Though it takes place on the homefront rather than the frontline, then, what Liu is practising here is its own form of embedded journalism, one more emotionally open and literate than war reporting tends to be. He spots things only a very dear friend would, be those the vivid, personalising details that corroborate the truths being told here (two lingering memories: the credibly messy bedrooms these men-children emerge from, and the gigantic beer stein Zack is caught supping from at the point in the film where his drinking is first suspected to be a problem) or the wider forces at play in these lives.

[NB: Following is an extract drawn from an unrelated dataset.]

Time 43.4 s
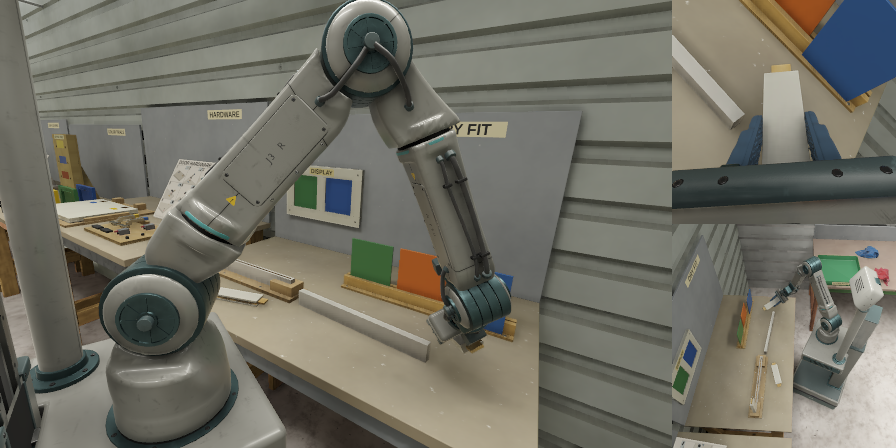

In the edit, with the benefit of hindsight, he was especially alert to the pressures that cause relationships to fray and fail; to the attitudes and patterns of behaviour that recur in one generation after another; and, most crucially of all, to the essential decency and dignity of those trying to break the cycle. At a mere 95 minutes, the film is roughly half the length of Hoop Dreams, yet it encompasses a similar depth and breadth of experience, cutting to the quick of these lives while never once appearing to sacrifice any complexity in its urge to communicate to us how they played out. It is at once a remarkable, semi-miraculous achievement - as surviving adolescence with all limbs intact almost always is, even for those of us who've never gone near a 360 toe flip - and as comprehensive an illustration as I've seen of how muddle-headed boys fumble their way, often haphazardly and belatedly, often in the absence of anything like proper direction, towards some form of maturity.

Minding the Gap is now playing in selected cinemas, and streaming via Curzon and the BFI.